Forty years into its existence, New Line is finally getting in the animation game, picking up rights to “Planet 51” from Spain-based Ilion Studios. The distributor is targeting a 2009 release and merchandising push for the $60 million feature written by Joe Stillman (“Shrek”).
In the money
Just how much is anyone’s guess — we’ve got it pegged at about $1.5 billion — but the size of Sheikh Mohammed bin Rashid Al Maktoum’s investment in Sony this week is a clear example of the Gulf region’s growing influence in the media sector. The move, which observers believe will give the Sheikh’s Dubai-based firm a few percentage points in Sony, comes on the heels of Warner Bros.’ recent billion-dollar alliance with United Arab Emirates capital Abu Dhabi and Viacom’s launch this month of MTV Arabia.
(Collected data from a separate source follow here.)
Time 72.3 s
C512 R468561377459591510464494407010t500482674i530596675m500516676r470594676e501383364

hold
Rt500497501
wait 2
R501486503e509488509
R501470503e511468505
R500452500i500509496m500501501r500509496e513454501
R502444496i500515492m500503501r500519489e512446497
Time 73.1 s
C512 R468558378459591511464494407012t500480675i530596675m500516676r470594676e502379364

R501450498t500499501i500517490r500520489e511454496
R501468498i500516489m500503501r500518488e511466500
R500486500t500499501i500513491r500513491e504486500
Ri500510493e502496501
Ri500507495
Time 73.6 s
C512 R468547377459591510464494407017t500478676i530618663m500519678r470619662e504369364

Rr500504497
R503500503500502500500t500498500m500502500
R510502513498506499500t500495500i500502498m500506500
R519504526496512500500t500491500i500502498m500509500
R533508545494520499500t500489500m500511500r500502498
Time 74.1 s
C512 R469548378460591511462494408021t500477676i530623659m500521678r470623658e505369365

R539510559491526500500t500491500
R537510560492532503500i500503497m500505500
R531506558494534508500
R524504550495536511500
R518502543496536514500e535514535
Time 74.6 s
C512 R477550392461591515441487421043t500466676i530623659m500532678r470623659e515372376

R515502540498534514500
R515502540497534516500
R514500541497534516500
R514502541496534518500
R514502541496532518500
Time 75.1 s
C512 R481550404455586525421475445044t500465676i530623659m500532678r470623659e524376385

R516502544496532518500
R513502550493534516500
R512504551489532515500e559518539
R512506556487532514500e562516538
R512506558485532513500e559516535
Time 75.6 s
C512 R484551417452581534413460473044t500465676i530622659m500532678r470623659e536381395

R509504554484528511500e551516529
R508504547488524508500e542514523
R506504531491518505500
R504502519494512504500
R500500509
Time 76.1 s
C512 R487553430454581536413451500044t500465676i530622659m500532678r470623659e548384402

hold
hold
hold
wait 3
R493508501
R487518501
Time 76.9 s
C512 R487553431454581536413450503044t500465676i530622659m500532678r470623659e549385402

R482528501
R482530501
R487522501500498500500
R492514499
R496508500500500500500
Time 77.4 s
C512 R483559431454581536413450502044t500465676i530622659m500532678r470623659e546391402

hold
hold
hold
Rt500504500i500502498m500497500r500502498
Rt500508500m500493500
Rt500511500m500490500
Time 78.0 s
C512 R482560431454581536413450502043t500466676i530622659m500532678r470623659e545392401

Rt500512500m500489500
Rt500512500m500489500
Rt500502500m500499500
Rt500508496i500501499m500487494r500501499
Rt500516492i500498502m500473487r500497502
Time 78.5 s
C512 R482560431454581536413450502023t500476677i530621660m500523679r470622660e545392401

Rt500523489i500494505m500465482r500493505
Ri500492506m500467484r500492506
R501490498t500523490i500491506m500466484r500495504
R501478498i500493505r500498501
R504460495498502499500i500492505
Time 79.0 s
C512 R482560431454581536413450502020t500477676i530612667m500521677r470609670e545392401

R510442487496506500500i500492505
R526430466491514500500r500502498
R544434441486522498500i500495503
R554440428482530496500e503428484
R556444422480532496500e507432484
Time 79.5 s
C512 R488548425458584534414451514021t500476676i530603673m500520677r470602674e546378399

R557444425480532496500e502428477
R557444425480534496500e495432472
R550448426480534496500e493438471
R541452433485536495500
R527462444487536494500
“The Sopranos” may have left the building, but luckily for HBO, their subscribers haven’t followed suit. Despite the end of its signature series and the subsequent belly flop of “John From Cincinatti,” new data showed that HBO actually gained subs in the third quarter. While a 0.3% increase might not seem that exciting, flat beats heading south any day.
Someone to watch over him
A Sinatra clothing line? An Ol’ Blue Eyes saloon? Tough to predict exactly what will come of it, but those are at least possibilities thanks to the creation of Frank Sinatra Enterprises. The new company is a joint venture of the Sinatra family and Warner Music Group. FSE will manage and mar-ket the Chairman’s likeness and most of his mu-sic, film and stage works. WMG’s Rhino unit is handling day-to-day ops.
Keri Russell is tucking in Adam Sandler in Disney’s “Bedtime Stories.” … Lauren Ambrose is getting wild for Spike Jonze, voicing one of the title roles in his adaptation of “Where the Wild Things Are.” … Matthew Perry is feeling young in New Line’s “17.” … Mark Ruffalo is taking up residence on Martin Scorsese’s “Shutter Island.”